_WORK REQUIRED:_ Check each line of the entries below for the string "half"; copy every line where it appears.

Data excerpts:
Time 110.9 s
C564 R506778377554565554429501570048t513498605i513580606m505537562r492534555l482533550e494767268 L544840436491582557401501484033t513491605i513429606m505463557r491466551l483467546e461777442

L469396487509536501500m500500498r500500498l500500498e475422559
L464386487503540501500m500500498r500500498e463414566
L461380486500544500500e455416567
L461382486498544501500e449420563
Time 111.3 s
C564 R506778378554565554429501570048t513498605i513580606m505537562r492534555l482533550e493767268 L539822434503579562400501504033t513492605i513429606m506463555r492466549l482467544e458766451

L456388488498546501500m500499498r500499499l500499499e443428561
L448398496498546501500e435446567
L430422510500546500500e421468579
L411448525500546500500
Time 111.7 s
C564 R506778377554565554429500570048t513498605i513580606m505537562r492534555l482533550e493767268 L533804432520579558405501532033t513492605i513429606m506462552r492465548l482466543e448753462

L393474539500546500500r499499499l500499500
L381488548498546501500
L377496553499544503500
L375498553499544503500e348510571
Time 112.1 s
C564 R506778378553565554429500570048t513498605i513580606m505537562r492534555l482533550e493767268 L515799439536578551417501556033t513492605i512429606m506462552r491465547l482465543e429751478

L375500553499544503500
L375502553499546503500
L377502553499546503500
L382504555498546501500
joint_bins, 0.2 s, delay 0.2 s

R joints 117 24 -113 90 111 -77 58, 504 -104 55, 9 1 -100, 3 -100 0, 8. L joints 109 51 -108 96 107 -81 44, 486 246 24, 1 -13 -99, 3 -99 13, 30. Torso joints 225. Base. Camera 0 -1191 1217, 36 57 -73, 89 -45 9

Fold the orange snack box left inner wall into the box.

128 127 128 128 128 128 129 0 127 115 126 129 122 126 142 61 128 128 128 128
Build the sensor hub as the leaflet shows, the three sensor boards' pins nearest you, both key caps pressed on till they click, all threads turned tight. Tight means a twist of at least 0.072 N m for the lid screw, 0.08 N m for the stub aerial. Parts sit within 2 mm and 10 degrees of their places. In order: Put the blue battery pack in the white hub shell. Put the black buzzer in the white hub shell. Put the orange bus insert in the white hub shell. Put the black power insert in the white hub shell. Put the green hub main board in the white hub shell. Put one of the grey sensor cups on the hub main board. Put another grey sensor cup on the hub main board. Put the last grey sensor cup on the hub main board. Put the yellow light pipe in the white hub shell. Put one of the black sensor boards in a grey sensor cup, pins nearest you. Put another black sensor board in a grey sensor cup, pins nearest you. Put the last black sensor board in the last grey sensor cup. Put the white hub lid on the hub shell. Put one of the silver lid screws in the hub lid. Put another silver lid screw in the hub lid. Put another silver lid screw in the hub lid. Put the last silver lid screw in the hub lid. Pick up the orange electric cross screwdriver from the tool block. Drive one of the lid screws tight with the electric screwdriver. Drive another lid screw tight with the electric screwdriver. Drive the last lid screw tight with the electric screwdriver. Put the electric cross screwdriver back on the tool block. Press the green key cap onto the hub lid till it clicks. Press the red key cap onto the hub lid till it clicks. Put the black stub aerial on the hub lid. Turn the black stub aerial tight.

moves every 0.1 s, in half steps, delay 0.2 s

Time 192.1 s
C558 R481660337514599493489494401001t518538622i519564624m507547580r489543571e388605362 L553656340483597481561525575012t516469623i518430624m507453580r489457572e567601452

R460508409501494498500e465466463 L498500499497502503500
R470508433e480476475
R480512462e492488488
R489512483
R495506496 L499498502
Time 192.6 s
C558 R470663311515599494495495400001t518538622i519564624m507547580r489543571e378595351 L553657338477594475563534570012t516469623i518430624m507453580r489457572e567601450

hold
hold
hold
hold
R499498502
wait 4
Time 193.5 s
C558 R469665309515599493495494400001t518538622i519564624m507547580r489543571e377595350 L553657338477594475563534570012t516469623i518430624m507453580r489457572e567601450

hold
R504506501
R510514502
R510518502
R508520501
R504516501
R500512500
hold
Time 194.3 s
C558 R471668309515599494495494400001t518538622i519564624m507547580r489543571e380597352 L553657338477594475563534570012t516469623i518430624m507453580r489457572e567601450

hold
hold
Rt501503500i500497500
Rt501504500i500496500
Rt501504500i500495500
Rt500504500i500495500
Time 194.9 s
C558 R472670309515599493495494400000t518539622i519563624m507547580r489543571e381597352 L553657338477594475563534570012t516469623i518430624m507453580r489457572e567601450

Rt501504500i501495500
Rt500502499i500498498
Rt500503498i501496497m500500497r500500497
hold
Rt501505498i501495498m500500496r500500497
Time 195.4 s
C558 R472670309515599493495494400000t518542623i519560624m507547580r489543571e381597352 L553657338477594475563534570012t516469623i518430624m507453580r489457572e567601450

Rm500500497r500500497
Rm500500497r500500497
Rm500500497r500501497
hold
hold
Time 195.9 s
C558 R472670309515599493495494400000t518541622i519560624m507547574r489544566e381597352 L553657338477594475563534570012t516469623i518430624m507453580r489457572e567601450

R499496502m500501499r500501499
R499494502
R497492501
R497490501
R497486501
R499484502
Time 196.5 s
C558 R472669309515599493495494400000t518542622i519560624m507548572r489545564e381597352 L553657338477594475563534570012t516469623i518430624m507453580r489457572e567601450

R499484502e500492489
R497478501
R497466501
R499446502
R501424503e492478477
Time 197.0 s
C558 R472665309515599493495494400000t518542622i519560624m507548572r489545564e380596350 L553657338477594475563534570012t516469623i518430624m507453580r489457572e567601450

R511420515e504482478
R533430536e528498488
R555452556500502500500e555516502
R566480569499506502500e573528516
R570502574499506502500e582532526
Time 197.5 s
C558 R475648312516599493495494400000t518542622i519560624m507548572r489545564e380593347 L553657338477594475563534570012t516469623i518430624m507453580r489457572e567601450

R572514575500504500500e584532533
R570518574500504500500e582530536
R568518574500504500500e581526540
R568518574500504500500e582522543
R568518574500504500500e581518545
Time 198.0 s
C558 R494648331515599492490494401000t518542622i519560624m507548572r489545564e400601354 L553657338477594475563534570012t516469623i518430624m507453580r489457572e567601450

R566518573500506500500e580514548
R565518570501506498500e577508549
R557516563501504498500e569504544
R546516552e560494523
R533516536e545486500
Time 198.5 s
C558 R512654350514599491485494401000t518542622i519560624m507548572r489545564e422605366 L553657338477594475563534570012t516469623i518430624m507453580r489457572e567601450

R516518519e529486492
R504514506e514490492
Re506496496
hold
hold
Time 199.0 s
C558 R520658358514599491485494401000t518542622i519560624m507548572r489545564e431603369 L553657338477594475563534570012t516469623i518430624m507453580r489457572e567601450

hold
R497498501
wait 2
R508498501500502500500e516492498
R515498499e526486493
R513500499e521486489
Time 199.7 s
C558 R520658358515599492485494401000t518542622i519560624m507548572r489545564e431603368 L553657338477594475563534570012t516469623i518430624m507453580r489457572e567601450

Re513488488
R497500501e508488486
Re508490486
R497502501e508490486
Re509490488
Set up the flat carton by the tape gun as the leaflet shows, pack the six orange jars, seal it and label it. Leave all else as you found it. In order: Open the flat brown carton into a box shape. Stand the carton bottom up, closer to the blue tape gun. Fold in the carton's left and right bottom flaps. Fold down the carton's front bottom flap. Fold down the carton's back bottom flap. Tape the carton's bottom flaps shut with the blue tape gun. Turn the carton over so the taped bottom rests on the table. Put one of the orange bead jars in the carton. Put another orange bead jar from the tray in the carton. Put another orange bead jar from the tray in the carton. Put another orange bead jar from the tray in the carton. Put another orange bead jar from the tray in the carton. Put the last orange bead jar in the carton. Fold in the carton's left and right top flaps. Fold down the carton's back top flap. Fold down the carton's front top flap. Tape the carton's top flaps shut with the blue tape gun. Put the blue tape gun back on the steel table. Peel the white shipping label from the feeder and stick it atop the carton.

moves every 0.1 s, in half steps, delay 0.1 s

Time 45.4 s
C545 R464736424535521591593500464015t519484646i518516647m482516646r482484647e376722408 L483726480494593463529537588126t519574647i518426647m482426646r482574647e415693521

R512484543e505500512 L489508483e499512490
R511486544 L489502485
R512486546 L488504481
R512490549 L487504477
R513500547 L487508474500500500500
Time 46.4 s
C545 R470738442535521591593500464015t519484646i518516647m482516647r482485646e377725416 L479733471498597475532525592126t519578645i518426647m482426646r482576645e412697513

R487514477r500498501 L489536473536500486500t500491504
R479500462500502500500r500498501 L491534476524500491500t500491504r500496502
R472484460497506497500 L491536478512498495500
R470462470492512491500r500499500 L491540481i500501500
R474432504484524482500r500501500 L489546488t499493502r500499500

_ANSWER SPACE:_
moves every 0.1 s, in half steps, delay 0.2 s
moves every 0.1 s, in half steps, delay 0.1 s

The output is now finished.